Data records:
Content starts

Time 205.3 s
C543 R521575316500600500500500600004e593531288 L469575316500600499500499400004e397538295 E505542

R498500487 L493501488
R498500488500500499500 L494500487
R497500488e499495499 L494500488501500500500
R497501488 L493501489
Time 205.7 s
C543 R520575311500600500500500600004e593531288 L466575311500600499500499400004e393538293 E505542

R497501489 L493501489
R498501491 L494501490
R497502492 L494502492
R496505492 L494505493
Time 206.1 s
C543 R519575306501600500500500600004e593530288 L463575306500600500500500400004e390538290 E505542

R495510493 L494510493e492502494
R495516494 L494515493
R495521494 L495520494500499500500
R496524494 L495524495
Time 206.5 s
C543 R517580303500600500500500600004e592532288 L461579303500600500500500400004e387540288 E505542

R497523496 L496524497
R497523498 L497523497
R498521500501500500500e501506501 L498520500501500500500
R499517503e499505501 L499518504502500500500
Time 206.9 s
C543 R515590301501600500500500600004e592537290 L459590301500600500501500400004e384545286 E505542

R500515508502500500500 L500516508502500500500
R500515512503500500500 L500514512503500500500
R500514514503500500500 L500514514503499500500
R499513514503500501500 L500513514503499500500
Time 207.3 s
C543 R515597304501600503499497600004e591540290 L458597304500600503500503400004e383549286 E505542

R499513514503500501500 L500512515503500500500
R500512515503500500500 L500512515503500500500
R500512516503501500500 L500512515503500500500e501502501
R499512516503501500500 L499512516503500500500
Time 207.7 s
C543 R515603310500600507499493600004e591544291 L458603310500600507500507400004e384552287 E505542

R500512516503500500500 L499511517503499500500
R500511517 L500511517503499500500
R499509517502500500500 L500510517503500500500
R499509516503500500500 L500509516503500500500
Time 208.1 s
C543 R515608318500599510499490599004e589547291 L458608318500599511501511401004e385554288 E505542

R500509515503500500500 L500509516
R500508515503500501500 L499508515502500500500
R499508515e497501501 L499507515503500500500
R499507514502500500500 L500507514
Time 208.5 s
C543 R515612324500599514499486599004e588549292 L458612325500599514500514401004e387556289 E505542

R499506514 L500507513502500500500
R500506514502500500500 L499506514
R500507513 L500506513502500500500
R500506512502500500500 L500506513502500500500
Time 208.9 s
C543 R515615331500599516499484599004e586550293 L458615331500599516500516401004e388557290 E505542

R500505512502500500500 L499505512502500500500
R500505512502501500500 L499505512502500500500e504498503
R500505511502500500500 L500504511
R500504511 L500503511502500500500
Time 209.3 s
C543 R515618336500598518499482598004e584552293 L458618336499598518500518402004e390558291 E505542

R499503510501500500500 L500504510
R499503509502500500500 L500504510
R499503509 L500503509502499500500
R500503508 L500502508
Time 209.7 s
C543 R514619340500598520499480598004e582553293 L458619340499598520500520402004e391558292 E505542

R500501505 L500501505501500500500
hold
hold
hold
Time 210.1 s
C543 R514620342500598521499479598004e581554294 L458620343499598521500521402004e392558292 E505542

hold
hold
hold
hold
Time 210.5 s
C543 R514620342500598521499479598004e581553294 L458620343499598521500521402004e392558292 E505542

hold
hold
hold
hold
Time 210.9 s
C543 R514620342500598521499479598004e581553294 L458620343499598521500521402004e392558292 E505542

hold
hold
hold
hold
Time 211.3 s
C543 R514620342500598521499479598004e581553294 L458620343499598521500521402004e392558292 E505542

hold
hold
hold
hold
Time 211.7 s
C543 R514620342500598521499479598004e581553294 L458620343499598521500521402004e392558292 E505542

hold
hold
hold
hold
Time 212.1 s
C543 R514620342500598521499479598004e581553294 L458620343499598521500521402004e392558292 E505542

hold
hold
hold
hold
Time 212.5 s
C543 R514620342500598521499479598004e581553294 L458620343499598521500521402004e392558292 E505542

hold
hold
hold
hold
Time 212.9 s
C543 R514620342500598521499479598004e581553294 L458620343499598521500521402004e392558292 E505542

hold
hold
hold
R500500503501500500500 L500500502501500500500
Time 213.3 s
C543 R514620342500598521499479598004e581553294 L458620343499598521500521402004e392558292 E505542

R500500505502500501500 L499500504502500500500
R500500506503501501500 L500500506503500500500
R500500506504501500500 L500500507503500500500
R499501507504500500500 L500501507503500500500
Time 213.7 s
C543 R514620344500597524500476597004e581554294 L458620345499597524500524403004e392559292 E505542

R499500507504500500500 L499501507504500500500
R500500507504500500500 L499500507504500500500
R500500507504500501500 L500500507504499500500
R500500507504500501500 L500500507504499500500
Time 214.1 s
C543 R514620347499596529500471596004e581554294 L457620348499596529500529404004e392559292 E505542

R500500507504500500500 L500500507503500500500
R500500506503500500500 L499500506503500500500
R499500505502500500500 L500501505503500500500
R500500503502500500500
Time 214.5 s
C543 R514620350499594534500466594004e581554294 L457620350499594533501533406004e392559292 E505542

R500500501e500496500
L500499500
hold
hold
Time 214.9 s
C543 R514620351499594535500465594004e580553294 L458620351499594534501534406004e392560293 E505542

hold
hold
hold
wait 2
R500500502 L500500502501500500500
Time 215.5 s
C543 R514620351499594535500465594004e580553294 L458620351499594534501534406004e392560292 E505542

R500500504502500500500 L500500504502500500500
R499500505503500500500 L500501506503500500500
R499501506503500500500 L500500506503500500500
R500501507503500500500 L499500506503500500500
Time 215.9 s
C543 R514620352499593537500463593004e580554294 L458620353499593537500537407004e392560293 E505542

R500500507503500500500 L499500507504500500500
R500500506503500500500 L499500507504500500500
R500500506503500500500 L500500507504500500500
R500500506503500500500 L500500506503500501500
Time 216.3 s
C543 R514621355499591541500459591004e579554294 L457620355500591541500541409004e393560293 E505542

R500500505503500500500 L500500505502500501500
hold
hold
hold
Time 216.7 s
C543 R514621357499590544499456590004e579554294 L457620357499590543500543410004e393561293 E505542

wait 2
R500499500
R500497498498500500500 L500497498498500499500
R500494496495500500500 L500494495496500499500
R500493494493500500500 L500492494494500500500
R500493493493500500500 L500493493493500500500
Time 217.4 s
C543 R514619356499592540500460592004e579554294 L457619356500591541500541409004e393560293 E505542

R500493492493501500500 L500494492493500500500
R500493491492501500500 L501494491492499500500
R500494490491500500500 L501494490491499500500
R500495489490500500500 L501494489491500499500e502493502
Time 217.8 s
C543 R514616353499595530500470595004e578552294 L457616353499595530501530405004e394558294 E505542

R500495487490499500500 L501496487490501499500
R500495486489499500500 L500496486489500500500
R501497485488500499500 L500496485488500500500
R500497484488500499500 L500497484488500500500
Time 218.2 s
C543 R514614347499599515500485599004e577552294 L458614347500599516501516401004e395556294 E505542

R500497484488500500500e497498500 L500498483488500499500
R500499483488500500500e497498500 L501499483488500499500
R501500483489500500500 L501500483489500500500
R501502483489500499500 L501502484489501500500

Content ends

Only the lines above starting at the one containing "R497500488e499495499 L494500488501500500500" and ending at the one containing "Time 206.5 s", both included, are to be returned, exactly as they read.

R497500488e499495499 L494500488501500500500
R497501488 L493501489
Time 205.7 s
C543 R520575311500600500500500600004e593531288 L466575311500600499500499400004e393538293 E505542

R497501489 L493501489
R498501491 L494501490
R497502492 L494502492
R496505492 L494505493
Time 206.1 s
C543 R519575306501600500500500600004e593530288 L463575306500600500500500400004e390538290 E505542

R495510493 L494510493e492502494
R495516494 L494515493
R495521494 L495520494500499500500
R496524494 L495524495
Time 206.5 s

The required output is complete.